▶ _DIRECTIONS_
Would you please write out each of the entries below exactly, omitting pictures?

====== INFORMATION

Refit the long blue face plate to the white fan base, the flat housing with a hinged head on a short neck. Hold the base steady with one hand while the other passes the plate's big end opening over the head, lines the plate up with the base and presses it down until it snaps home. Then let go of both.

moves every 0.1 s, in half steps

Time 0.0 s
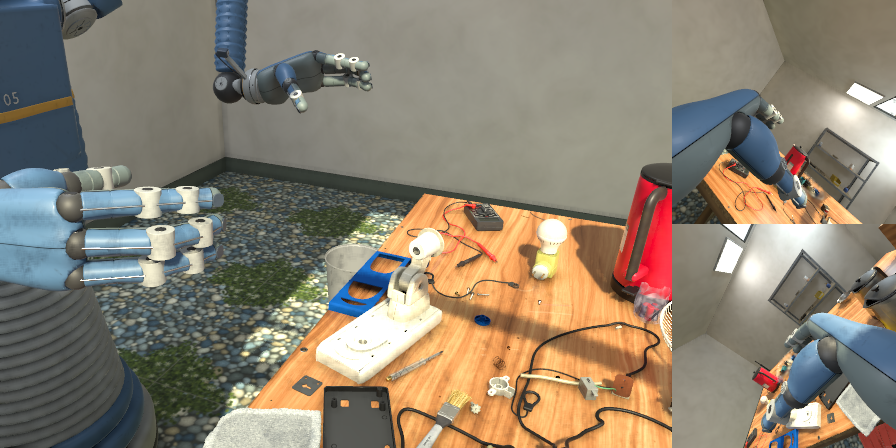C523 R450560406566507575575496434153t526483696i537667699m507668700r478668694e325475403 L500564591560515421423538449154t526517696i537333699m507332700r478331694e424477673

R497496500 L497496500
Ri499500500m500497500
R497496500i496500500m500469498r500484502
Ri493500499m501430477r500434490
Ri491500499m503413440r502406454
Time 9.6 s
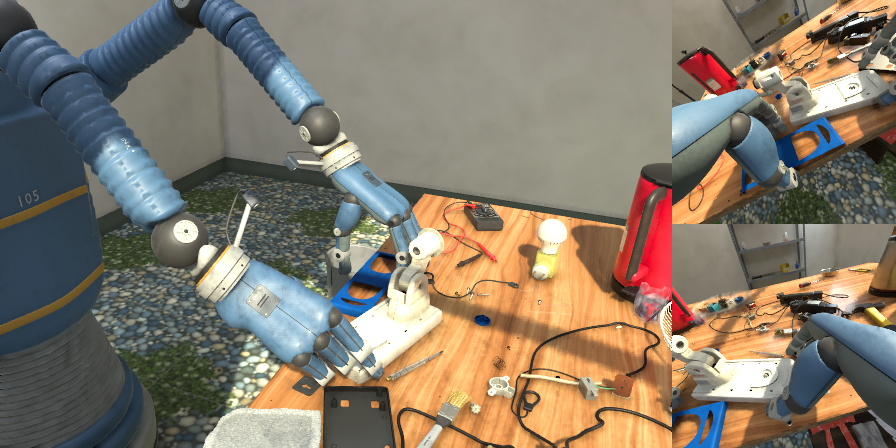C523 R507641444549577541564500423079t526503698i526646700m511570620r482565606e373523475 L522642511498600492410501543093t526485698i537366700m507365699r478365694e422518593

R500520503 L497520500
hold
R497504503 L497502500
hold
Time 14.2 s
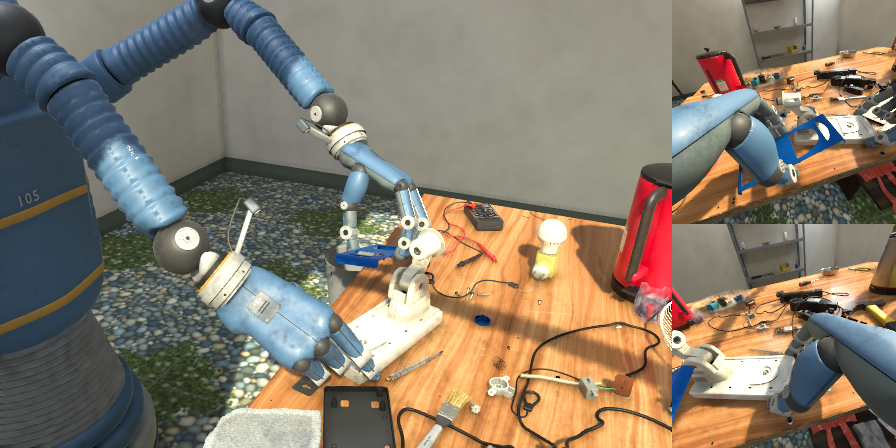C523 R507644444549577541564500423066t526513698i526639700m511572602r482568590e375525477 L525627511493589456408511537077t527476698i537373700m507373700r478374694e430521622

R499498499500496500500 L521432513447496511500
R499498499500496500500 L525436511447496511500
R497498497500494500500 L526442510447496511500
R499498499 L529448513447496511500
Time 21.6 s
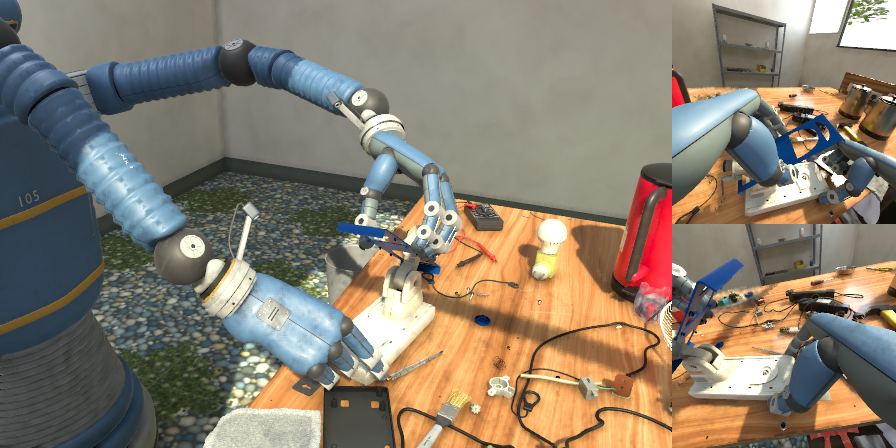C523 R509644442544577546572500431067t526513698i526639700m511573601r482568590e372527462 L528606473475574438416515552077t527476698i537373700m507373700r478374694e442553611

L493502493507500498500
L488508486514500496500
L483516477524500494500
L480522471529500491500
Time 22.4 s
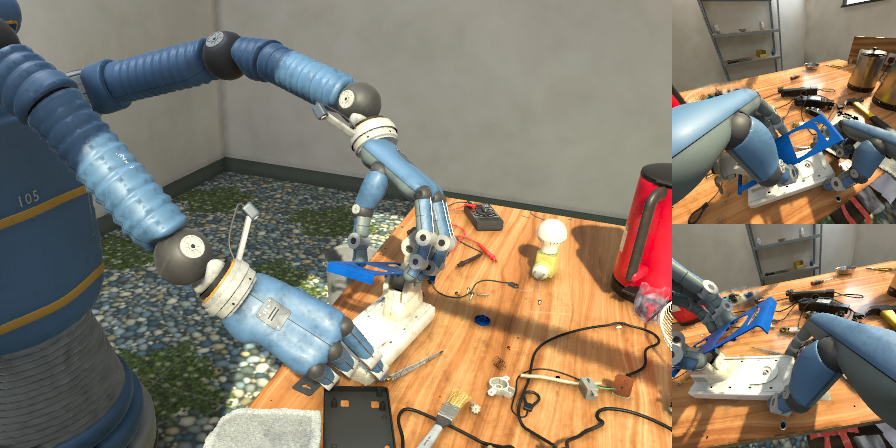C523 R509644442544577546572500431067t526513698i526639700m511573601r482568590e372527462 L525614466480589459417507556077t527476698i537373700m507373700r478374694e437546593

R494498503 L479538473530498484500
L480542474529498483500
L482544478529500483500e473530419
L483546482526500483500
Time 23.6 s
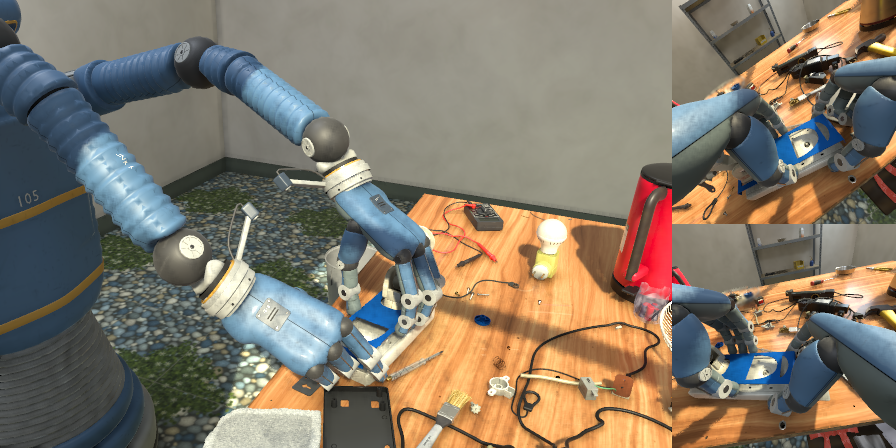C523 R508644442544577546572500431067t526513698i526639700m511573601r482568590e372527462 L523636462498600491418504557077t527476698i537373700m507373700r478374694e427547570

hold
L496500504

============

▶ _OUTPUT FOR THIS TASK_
Refit the long blue face plate to the white fan base, the flat housing with a hinged head on a short neck. Hold the base steady with one hand while the other passes the plate's big end opening over the head, lines the plate up with the base and presses it down until it snaps home. Then let go of both.

moves every 0.1 s, in half steps

Time 0.0 s
C523 R450560406566507575575496434153t526483696i537667699m507668700r478668694e325475403 L500564591560515421423538449154t526517696i537333699m507332700r478331694e424477673

R497496500 L497496500
Ri499500500m500497500
R497496500i496500500m500469498r500484502
Ri493500499m501430477r500434490
Ri491500499m503413440r502406454
Time 9.6 s
C523 R507641444549577541564500423079t526503698i526646700m511570620r482565606e373523475 L522642511498600492410501543093t526485698i537366700m507365699r478365694e422518593

R500520503 L497520500
hold
R497504503 L497502500
hold
Time 14.2 s
C523 R507644444549577541564500423066t526513698i526639700m511572602r482568590e375525477 L525627511493589456408511537077t527476698i537373700m507373700r478374694e430521622

R499498499500496500500 L521432513447496511500
R499498499500496500500 L525436511447496511500
R497498497500494500500 L526442510447496511500
R499498499 L529448513447496511500
Time 21.6 s
C523 R509644442544577546572500431067t526513698i526639700m511573601r482568590e372527462 L528606473475574438416515552077t527476698i537373700m507373700r478374694e442553611

L493502493507500498500
L488508486514500496500
L483516477524500494500
L480522471529500491500
Time 22.4 s
C523 R509644442544577546572500431067t526513698i526639700m511573601r482568590e372527462 L525614466480589459417507556077t527476698i537373700m507373700r478374694e437546593

R494498503 L479538473530498484500
L480542474529498483500
L482544478529500483500e473530419
L483546482526500483500
Time 23.6 s
C523 R508644442544577546572500431067t526513698i526639700m511573601r482568590e372527462 L523636462498600491418504557077t527476698i537373700m507373700r478374694e427547570

hold
L496500504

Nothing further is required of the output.